Not long because I found this in one of my bad lists.

Also I believe this was in one of the default wordlists you can get with kali

wow, then plain numeric password is a bad password
sottovoce
Does anyone bother to brute force passwords? I doubt it, you are very unlikely to be targetted like this, the attacker has to specifically pick you, know your account name, and circumvent whatever measures are put in place to stop it. For example, you'll often be locked out of an account after failing the password several times in a row. On top of this, it takes a massive amount of computing power to do efficiently.
Unless you have reason to suspect you might be targetted, I wouldn't spend even 1 second worrying about being bruteforced. Someone better REALLY want to play on your osu! account. ;)
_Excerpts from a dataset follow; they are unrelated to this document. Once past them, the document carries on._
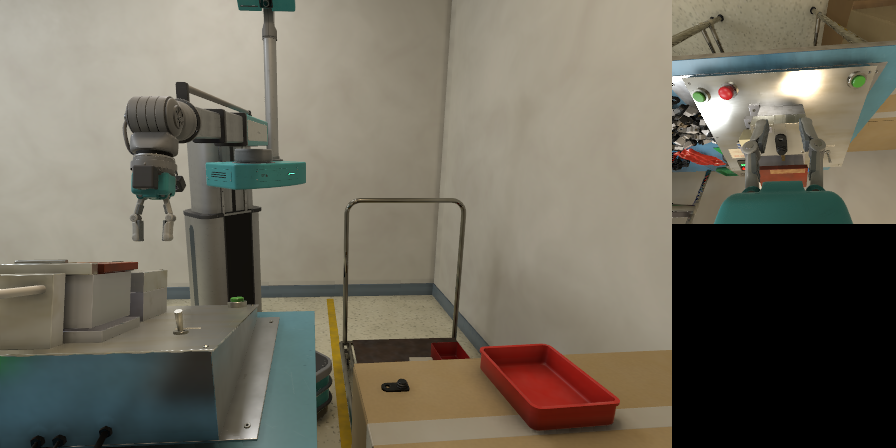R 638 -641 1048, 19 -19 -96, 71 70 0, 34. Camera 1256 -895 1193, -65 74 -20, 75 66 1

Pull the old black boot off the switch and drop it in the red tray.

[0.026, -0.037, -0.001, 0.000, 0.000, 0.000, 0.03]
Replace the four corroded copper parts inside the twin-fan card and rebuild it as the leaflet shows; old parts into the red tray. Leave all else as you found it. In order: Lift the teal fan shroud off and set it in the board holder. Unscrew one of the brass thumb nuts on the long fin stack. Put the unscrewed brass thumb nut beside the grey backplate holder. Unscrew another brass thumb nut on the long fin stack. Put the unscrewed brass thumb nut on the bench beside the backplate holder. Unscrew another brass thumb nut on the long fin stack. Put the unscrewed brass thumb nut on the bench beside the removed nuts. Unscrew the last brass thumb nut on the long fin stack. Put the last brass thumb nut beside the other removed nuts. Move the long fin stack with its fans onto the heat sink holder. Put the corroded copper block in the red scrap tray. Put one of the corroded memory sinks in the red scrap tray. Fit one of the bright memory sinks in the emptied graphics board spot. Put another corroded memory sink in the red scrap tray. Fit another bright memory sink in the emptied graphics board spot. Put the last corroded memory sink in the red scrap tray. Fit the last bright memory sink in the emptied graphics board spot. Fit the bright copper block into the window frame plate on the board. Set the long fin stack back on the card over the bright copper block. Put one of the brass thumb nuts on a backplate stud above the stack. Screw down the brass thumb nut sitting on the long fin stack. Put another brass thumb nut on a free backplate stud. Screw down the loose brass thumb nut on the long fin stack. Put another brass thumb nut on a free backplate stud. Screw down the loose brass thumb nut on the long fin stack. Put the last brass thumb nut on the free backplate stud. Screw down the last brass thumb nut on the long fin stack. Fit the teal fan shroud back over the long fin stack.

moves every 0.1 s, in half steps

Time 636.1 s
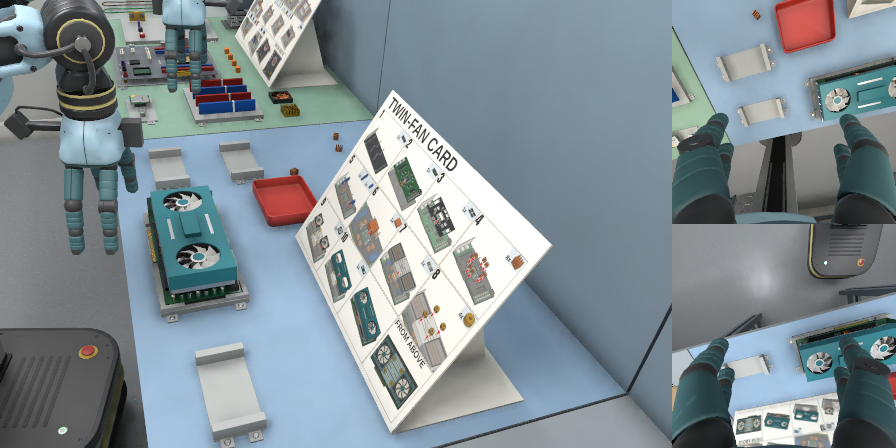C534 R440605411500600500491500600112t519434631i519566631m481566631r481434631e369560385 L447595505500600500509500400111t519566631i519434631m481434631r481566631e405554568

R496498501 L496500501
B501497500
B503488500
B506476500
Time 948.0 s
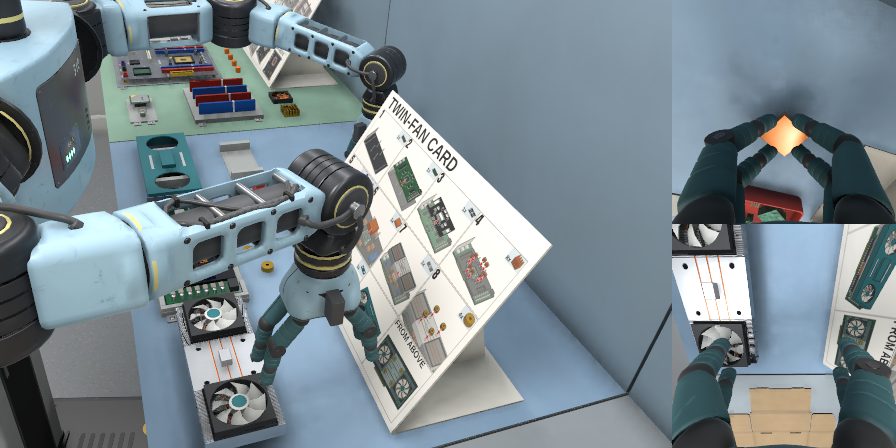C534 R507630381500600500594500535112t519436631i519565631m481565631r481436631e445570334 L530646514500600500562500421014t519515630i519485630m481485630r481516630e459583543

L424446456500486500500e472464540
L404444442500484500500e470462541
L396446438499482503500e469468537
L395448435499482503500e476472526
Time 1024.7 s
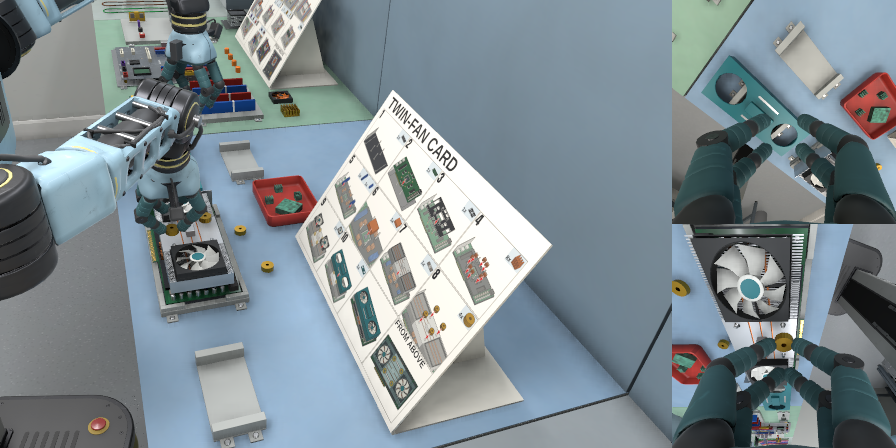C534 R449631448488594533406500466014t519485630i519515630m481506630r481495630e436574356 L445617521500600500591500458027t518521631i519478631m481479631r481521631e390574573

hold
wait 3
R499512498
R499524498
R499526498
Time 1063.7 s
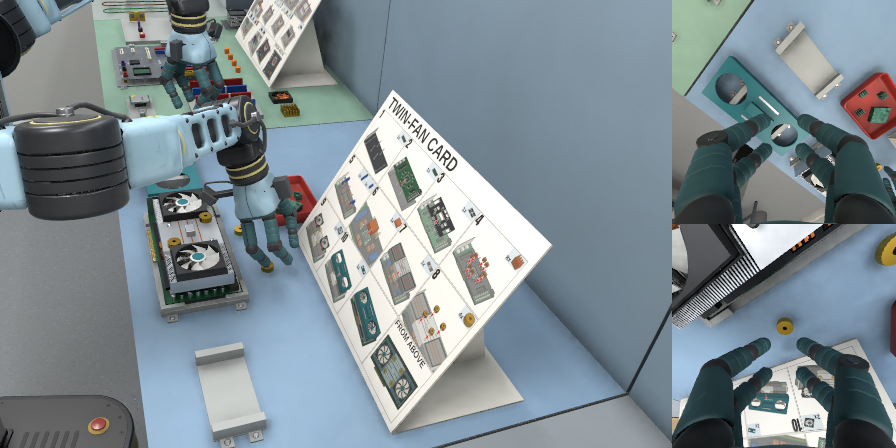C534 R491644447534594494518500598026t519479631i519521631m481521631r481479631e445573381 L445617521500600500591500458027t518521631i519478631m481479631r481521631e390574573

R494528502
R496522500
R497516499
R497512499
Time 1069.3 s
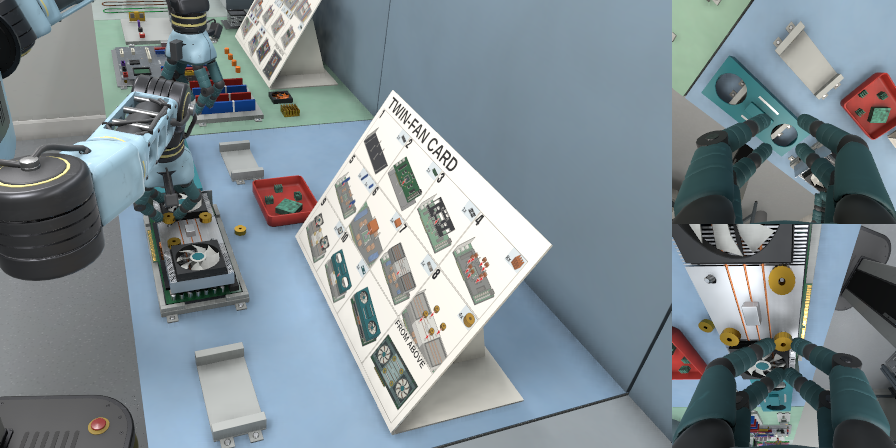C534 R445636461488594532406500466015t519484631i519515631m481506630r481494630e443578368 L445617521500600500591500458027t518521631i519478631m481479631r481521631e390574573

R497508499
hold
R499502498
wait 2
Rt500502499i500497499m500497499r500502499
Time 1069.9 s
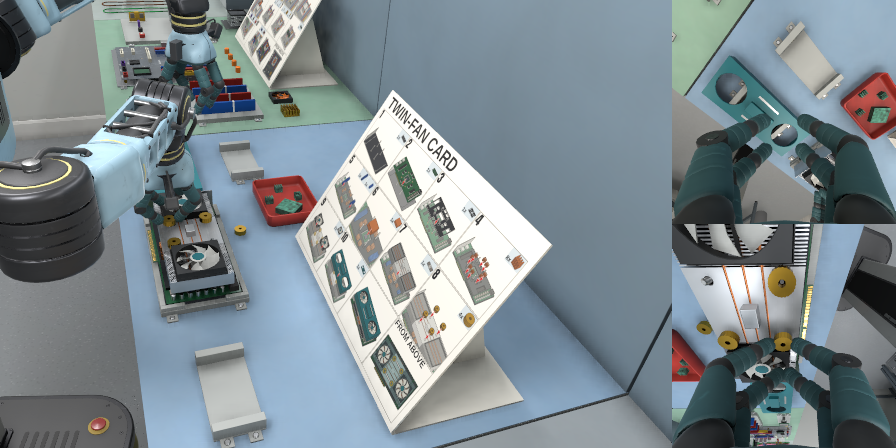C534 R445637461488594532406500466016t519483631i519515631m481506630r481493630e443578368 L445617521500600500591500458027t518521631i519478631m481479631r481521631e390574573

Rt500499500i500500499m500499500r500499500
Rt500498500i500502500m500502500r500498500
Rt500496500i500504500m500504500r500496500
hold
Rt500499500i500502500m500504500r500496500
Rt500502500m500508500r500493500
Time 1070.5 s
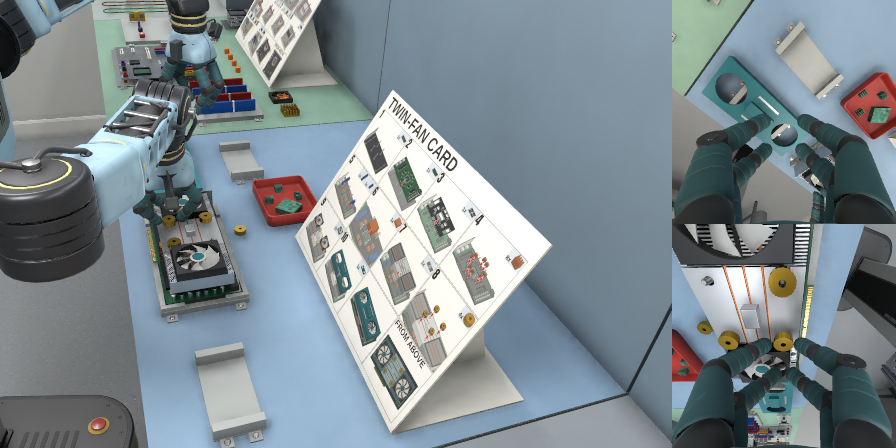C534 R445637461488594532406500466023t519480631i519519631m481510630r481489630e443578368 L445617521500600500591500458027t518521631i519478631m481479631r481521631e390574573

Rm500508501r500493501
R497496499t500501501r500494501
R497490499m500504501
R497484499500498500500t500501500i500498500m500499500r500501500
You're far more likely to fall victim to a database leak or a keylogger.
You can check if your information has been leaked here: https://haveibeenpwned.com/
Rilene

sottovoce wrote:

Does anyone bother to brute force passwords? I doubt it, you are very unlikely to be targetted like this, the attacker has to specifically pick you, know your account name, and circumvent whatever measures are put in place to stop it. For example, you'll often be locked out of an account after failing the password several times in a row. On top of this, it takes a massive amount of computing power to do efficiently.
Unless you have reason to suspect you might be targetted, I wouldn't spend even 1 second worrying about being bruteforced. Someone better REALLY want to play on your osu! account. ;)

You're far more likely to fall victim to a database leak or a keylogger.
You can check if your information has been leaked here: https://haveibeenpwned.com/
Being targetted on osu! is unlikely but if you are a celebrity on social networks or you have a extremely sensitive and important data.
They will likely to hack you and brute-forcing hacking works better on offline, by that it means... Computer directly to computer, not computer to computer over the internet.